Their mechanisms are non-overlapping and mutually reinforcing. Shilajit builds the cellular energy infrastructure, the mitochondrial efficiency and mineral nutrition that makes every physiological process, including hormonal regulation, more effective. Ashwagandha provides the hormonal regulatory framework the HPA axis recalibration that creates the endocrine conditions in which shilajit's cellular support has maximum impact.
The result is a genuinely synergistic pairing. Shilajit works from the cellular level up. Ashwagandha works from the hormonal level down. Together covering the full adaptive response to stress in a way that neither addresses independently.
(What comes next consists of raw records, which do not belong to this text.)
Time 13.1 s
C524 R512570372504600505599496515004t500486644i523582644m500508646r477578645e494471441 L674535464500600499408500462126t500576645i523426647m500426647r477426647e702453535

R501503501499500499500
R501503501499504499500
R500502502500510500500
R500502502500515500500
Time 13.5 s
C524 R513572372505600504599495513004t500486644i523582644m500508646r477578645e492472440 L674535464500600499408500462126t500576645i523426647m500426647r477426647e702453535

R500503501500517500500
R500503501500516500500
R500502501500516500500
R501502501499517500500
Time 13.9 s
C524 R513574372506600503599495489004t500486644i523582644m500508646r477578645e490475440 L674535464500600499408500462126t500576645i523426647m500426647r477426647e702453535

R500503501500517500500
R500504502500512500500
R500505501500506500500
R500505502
At BetterAlt, our shilajit resin and KSM-66 Ashwagandha Honey Sticks are independently third-party tested on every batch, vegan-friendly, non-GMO, and FSA-compliant produced to the quality standard that makes the research behind each one reproducible in everyday British life.
How to use adaptogens properly
Adaptogens build their effects cumulatively over consistent daily use. This is inherent to how they work; they're recalibrating a regulatory system, not producing an acute pharmaceutical effect. Four to eight weeks of daily use is when the full adaptogenic recalibration becomes most apparent. Occasional use produces minimal results.
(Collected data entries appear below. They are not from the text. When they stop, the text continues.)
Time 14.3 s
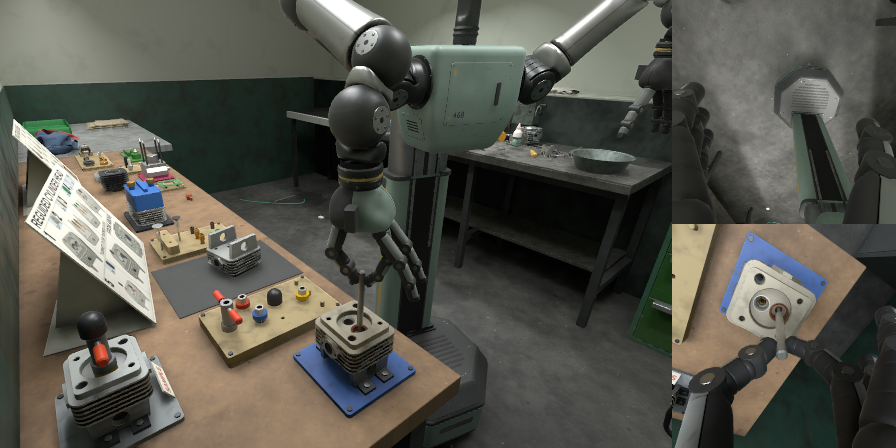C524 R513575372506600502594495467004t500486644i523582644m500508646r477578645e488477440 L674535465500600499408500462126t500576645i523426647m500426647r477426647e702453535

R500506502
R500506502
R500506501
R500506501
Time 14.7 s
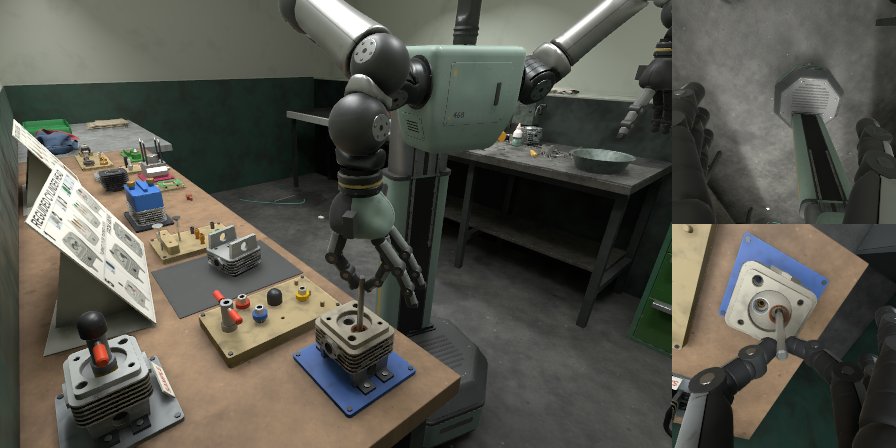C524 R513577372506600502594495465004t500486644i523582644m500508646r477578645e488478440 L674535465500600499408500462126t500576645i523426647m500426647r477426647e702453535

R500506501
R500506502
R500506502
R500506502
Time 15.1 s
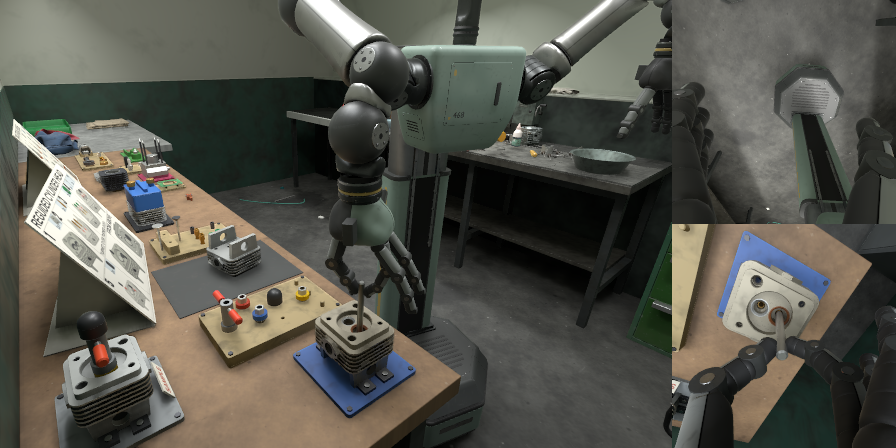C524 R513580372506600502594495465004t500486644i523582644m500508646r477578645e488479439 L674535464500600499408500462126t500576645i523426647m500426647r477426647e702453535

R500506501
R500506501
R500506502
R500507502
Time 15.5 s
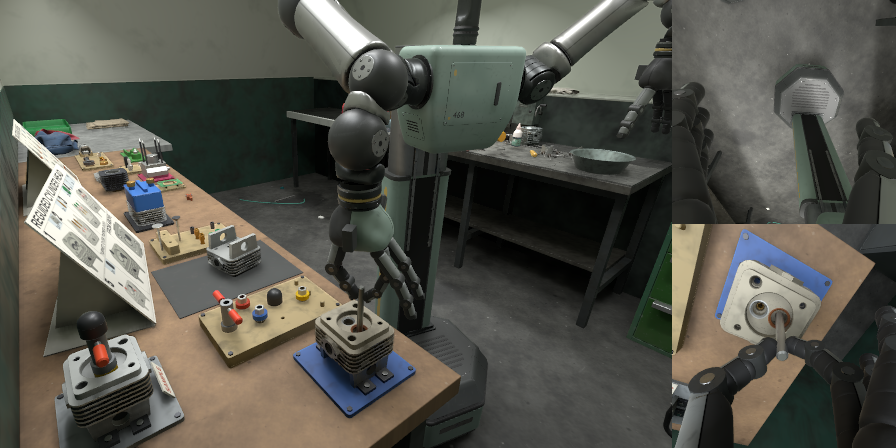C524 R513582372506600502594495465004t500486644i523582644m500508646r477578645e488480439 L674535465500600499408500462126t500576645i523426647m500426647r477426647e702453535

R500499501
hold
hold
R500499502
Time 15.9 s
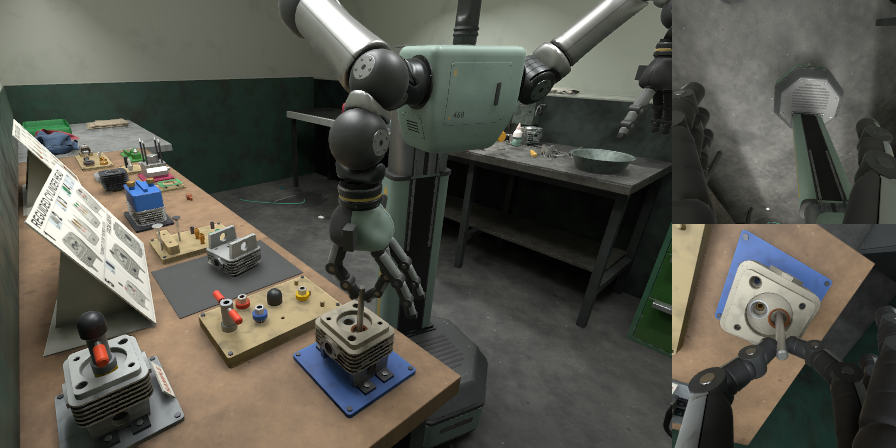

Shilajit works well in the morning, aligning its cellular energy support with the body's natural morning energy cycle. Ashwagandha works well in the evening supporting the natural cortisol decline that facilitates restorative sleep. Together at their respective optimal times, they create a complete all-day adaptogenic support system.
Conclusion
Adaptogens are not a wellness trend. They're a scientifically defined category of natural substances with a 75-year evidence base that is increasingly being validated by modern clinical research. Shilajit and ashwagandha are the two substances that most thoroughly meet the definition and most comprehensively address the stress-related health challenges of modern British life. One builds from the cellular level. One recalibrates from the hormonal level. Together they create the most complete natural approach to stress adaptation available not because of marketing, but because the mechanisms are genuinely complementary.